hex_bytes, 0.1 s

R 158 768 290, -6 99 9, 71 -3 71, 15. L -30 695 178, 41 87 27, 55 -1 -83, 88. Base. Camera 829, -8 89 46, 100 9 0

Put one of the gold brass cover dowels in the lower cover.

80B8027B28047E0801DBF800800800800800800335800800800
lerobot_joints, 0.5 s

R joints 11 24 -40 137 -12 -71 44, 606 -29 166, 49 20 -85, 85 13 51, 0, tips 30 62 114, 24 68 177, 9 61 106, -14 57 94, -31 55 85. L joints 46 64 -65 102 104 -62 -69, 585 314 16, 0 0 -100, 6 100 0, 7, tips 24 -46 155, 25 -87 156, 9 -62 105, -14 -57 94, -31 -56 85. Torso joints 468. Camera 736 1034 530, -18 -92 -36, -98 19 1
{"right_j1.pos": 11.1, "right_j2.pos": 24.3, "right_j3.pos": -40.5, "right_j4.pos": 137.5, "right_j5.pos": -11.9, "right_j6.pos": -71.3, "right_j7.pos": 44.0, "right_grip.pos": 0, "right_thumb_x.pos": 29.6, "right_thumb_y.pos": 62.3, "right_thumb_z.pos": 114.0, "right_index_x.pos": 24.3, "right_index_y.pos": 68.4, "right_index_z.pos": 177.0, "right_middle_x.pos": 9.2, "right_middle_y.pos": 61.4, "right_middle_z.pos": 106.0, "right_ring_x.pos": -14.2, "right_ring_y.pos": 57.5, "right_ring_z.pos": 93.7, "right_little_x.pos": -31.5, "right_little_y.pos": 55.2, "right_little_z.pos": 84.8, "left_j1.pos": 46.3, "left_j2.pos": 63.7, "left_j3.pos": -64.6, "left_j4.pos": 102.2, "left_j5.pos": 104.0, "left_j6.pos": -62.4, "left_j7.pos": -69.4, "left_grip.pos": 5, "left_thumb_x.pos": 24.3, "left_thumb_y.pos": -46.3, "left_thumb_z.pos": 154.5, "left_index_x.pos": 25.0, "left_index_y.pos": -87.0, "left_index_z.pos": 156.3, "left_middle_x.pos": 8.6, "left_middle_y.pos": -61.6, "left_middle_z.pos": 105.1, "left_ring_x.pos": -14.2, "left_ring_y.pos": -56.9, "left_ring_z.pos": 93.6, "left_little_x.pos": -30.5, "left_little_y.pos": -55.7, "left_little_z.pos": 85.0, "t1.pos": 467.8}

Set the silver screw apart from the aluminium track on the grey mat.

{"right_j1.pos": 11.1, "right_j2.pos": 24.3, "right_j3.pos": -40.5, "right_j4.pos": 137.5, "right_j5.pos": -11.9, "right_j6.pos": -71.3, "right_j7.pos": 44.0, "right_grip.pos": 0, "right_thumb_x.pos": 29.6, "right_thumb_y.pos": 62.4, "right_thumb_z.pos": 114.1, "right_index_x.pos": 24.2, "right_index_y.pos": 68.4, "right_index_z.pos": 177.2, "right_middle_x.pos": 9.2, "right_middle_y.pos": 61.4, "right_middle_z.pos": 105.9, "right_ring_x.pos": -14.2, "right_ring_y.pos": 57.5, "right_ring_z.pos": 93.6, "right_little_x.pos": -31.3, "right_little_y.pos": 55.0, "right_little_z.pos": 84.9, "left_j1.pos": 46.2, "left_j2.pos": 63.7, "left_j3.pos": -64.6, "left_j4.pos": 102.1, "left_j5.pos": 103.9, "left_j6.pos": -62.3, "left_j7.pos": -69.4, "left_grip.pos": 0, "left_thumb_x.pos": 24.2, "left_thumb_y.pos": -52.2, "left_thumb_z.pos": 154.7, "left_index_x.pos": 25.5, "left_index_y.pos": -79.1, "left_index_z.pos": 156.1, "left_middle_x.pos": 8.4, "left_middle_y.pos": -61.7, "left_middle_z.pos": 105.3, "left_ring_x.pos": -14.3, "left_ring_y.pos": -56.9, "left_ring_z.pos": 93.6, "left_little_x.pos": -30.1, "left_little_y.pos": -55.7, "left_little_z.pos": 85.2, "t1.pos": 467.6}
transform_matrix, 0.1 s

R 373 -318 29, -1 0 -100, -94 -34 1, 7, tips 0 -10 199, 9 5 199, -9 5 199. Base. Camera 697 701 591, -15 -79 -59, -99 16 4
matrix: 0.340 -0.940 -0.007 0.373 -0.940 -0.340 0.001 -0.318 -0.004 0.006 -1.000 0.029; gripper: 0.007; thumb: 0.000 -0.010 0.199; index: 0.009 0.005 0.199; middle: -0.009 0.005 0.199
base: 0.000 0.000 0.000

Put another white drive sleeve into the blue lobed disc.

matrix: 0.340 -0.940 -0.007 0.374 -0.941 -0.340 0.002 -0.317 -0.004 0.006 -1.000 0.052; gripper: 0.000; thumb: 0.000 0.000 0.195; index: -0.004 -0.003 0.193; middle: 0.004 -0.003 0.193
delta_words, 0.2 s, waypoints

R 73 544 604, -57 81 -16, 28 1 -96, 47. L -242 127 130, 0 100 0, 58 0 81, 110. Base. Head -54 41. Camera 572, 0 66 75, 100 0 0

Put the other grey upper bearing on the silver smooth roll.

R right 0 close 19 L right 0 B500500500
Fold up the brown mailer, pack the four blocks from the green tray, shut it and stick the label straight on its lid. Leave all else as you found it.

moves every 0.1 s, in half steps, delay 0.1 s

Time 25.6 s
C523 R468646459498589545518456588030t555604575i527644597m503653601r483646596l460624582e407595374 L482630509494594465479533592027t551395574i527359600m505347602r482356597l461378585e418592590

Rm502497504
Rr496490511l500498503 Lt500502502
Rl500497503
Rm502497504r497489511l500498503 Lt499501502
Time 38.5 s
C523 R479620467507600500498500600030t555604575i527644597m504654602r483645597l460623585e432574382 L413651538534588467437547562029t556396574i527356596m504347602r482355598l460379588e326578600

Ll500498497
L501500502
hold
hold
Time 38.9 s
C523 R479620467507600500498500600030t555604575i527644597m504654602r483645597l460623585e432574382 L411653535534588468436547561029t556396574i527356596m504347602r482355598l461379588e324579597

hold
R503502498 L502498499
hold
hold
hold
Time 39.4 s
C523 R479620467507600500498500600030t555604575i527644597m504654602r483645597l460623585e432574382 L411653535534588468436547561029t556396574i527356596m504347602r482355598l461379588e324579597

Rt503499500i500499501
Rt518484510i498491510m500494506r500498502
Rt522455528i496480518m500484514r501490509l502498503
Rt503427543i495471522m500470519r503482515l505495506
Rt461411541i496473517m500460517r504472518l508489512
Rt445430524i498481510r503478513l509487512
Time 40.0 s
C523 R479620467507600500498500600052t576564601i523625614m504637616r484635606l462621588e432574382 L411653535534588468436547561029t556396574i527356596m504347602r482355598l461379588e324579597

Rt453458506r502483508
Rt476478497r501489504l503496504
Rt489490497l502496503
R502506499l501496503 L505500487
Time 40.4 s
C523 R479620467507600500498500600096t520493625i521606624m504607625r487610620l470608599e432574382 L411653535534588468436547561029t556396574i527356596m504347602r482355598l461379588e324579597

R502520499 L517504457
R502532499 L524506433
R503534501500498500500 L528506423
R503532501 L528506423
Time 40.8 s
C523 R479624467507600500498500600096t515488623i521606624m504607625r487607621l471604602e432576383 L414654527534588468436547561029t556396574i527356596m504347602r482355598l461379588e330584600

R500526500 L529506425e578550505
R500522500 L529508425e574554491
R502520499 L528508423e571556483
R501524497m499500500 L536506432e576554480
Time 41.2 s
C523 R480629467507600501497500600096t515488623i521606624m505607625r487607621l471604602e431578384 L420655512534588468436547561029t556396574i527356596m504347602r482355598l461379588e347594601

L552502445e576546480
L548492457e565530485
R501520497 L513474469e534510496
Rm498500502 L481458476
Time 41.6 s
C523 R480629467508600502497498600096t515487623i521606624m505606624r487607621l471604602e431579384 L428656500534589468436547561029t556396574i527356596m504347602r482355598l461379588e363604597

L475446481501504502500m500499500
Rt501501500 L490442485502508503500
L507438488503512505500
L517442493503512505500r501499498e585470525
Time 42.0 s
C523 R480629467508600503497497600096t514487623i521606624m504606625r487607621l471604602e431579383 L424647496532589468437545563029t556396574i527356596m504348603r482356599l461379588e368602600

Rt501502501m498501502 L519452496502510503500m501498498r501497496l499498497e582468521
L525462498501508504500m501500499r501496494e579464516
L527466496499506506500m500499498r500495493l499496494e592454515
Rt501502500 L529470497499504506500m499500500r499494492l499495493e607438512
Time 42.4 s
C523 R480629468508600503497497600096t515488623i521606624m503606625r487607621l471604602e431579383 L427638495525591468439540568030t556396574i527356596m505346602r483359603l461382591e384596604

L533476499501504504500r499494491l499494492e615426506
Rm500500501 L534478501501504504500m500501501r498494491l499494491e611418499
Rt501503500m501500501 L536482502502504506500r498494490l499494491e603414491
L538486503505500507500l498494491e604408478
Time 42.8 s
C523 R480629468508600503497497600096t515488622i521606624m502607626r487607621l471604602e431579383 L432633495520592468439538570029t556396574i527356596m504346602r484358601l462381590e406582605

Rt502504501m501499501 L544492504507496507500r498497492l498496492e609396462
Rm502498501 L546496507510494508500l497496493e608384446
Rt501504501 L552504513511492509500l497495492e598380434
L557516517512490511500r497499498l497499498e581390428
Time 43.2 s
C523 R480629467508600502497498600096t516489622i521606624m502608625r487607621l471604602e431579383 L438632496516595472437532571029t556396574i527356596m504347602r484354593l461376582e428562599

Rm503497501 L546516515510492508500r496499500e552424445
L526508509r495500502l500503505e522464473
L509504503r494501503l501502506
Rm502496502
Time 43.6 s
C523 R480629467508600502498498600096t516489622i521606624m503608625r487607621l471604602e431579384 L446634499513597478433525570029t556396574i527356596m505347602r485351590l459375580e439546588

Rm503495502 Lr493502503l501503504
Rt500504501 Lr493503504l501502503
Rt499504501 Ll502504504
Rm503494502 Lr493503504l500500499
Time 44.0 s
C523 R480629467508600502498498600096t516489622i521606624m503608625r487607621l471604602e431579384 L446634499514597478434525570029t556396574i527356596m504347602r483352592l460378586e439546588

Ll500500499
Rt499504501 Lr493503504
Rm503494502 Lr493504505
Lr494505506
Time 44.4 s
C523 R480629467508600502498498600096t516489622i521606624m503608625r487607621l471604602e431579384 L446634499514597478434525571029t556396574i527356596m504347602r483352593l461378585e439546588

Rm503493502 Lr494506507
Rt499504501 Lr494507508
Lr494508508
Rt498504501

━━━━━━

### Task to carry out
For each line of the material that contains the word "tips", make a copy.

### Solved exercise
R joints 11 24 -40 137 -12 -71 44, 606 -29 166, 49 20 -85, 85 13 51, 0, tips 30 62 114, 24 68 177, 9 61 106, -14 57 94, -31 55 85. L joints 46 64 -65 102 104 -62 -69, 585 314 16, 0 0 -100, 6 100 0, 7, tips 24 -46 155, 25 -87 156, 9 -62 105, -14 -57 94, -31 -56 85. Torso joints 468. Camera 736 1034 530, -18 -92 -36, -98 19 1
R 373 -318 29, -1 0 -100, -94 -34 1, 7, tips 0 -10 199, 9 5 199, -9 5 199. Base. Camera 697 701 591, -15 -79 -59, -99 16 4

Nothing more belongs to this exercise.